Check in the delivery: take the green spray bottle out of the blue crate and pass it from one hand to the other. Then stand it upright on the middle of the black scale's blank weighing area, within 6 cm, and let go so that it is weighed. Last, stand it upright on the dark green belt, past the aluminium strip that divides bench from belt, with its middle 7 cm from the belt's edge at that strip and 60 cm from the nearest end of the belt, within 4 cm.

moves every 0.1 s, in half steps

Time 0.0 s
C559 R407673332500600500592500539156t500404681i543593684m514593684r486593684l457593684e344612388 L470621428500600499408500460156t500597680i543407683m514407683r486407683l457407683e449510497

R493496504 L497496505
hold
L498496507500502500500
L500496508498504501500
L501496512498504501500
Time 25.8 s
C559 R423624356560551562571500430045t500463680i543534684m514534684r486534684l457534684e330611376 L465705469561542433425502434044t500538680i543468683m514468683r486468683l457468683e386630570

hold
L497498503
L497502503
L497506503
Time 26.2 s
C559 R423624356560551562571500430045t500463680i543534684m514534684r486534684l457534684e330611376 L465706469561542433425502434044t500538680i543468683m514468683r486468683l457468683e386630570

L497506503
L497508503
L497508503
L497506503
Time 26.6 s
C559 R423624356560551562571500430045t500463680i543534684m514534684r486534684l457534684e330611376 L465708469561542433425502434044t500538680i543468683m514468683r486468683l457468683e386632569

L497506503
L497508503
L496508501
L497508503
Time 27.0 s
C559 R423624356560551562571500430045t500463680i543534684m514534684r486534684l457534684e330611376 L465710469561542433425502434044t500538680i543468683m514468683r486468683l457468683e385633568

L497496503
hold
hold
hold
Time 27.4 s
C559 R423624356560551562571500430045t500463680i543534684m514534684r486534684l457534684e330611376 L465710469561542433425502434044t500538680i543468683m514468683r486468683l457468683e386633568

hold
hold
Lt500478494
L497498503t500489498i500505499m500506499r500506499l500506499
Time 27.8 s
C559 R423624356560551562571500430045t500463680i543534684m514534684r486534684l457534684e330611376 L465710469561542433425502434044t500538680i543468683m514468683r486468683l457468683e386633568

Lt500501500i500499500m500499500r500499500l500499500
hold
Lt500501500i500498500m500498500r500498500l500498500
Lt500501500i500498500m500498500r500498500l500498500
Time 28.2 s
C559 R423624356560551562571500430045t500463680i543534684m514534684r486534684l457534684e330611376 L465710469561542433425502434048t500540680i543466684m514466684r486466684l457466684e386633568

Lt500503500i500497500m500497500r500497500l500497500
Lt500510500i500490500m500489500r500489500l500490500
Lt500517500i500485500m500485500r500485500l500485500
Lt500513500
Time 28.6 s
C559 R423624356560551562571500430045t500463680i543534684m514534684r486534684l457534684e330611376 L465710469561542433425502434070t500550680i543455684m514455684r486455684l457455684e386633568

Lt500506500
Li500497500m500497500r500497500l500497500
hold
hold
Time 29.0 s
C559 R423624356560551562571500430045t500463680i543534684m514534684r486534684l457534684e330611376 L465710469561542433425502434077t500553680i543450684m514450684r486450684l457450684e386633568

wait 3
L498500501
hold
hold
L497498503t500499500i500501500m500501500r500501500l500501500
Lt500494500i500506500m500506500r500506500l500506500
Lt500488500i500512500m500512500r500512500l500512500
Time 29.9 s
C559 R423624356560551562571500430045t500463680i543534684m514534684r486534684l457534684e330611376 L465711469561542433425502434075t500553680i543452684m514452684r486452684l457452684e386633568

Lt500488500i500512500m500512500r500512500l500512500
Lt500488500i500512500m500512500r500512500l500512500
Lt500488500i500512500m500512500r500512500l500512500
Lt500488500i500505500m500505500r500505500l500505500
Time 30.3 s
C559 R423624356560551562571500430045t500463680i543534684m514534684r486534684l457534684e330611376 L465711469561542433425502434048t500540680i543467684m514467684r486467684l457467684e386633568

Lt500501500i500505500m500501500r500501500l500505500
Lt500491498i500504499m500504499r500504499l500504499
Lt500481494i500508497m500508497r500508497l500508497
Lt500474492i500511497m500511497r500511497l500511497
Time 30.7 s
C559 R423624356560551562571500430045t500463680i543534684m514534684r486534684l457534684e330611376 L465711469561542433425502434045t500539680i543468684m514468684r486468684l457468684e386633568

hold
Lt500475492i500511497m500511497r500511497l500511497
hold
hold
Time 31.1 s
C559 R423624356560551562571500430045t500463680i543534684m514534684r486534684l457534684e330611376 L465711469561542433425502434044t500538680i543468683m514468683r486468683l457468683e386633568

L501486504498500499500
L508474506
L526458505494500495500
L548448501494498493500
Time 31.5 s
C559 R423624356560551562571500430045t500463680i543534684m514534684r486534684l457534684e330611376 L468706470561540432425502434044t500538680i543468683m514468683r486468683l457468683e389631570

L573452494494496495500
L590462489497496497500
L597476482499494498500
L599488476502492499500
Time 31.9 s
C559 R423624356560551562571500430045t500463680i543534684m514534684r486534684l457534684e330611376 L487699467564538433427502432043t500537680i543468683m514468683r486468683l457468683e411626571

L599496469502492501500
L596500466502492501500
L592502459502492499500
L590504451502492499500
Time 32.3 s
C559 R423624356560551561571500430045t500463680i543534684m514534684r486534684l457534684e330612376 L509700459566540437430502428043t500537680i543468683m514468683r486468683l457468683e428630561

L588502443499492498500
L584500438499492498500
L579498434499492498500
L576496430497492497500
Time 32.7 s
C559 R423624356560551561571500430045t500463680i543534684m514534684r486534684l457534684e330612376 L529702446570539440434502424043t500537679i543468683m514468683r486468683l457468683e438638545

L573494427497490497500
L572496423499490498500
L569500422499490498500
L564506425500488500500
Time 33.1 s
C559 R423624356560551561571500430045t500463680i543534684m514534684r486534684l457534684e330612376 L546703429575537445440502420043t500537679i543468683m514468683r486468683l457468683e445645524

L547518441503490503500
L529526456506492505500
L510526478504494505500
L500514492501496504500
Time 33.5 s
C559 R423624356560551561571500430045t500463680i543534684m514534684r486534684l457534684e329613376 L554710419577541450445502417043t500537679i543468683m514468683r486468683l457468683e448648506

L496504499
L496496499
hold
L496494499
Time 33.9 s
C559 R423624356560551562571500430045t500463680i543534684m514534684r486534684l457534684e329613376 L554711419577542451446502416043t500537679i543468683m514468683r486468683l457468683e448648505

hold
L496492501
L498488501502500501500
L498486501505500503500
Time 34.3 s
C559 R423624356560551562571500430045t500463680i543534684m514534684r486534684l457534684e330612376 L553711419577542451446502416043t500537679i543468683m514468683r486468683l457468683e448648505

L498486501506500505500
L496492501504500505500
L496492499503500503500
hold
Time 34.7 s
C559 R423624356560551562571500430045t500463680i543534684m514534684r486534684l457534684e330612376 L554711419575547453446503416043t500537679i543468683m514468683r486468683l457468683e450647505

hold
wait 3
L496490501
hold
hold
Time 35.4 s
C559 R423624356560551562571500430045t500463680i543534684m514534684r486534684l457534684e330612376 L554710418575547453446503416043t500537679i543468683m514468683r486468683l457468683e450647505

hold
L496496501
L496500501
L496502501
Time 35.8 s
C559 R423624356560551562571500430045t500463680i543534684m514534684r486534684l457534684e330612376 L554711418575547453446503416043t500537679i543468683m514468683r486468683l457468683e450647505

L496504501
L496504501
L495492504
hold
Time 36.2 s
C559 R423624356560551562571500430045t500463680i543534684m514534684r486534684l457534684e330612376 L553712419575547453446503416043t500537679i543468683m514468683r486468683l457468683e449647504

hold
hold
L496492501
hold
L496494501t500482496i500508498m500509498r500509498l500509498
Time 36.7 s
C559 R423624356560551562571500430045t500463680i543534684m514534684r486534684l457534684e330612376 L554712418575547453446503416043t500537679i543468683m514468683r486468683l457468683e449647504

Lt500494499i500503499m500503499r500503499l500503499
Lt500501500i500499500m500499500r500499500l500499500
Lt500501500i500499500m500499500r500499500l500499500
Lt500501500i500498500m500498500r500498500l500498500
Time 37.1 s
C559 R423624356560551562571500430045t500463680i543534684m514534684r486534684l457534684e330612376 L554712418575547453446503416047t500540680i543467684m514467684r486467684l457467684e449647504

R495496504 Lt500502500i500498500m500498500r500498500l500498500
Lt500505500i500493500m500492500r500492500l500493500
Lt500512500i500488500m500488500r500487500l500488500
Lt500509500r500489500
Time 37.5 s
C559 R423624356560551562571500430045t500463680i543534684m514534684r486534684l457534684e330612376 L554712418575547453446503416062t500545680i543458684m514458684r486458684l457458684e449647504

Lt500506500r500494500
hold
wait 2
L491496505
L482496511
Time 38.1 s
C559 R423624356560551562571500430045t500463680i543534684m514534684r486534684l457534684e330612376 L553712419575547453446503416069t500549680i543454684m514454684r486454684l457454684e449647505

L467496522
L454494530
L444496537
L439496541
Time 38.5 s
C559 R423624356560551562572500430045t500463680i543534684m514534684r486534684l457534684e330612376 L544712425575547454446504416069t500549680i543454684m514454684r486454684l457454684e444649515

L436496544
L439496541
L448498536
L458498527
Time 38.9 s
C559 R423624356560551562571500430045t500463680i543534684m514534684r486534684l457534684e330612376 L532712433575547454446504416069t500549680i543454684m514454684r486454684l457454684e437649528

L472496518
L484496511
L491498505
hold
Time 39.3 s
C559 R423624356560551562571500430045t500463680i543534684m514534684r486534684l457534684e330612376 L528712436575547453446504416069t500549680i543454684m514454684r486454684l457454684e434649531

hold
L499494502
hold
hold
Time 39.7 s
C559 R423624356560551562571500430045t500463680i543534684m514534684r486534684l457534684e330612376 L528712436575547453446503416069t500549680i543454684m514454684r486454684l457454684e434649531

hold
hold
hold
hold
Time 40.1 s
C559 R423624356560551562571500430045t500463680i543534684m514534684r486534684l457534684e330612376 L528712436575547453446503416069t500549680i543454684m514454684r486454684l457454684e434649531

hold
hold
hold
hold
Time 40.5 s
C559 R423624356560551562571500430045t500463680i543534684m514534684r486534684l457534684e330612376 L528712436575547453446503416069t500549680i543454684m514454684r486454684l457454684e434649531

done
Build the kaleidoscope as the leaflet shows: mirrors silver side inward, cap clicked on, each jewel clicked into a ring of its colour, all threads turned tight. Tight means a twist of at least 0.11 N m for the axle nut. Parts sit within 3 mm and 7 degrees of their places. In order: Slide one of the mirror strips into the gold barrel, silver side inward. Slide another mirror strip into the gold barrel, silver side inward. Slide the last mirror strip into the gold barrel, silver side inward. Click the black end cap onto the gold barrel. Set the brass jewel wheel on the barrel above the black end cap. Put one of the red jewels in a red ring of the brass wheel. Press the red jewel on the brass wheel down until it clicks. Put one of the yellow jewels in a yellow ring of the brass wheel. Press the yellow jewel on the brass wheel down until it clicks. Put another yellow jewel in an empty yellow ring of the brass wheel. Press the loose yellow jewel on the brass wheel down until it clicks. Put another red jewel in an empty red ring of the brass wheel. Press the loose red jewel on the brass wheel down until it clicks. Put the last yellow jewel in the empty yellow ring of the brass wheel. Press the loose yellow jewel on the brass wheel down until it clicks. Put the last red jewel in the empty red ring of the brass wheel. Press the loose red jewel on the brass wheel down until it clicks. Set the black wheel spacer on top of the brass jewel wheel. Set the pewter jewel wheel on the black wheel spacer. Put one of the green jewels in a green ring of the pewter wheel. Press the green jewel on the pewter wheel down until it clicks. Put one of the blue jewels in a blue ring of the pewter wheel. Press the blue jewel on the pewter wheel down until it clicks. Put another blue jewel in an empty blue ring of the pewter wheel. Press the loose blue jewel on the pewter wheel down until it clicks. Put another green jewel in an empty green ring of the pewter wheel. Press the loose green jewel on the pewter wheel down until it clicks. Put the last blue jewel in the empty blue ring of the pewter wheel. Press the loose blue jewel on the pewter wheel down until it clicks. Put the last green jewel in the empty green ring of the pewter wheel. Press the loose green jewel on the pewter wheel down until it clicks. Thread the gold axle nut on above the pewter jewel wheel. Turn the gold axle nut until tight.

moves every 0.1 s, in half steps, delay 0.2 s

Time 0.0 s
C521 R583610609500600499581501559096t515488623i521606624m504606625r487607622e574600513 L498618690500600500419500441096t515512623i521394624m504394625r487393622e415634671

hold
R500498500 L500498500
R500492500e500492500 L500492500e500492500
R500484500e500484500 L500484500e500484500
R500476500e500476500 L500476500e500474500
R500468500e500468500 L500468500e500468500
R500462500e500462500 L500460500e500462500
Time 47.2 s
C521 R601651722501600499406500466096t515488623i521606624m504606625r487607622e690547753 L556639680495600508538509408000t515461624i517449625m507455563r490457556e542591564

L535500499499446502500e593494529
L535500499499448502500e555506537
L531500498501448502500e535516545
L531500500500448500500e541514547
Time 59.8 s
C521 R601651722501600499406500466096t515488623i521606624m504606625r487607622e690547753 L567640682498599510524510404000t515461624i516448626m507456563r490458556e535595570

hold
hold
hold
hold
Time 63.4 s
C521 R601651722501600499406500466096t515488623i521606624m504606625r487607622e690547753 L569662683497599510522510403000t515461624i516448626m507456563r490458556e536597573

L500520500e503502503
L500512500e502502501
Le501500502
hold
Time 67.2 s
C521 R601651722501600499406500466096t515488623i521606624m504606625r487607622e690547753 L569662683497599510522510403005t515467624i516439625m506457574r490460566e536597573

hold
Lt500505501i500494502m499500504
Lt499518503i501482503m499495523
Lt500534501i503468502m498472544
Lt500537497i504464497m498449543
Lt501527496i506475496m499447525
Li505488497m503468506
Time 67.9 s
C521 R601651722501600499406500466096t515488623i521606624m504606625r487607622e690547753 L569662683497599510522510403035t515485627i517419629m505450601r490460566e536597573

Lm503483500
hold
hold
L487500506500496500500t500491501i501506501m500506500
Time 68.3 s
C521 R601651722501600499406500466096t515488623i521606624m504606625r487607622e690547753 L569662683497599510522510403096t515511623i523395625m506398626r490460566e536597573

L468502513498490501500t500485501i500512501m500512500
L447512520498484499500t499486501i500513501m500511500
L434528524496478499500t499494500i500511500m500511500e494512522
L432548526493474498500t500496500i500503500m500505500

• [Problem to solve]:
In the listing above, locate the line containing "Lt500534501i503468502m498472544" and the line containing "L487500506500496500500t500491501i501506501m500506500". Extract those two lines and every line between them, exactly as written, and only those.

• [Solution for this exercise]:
Lt500534501i503468502m498472544
Lt500537497i504464497m498449543
Lt501527496i506475496m499447525
Li505488497m503468506
Time 67.9 s
C521 R601651722501600499406500466096t515488623i521606624m504606625r487607622e690547753 L569662683497599510522510403035t515485627i517419629m505450601r490460566e536597573

Lm503483500
hold
hold
L487500506500496500500t500491501i501506501m500506500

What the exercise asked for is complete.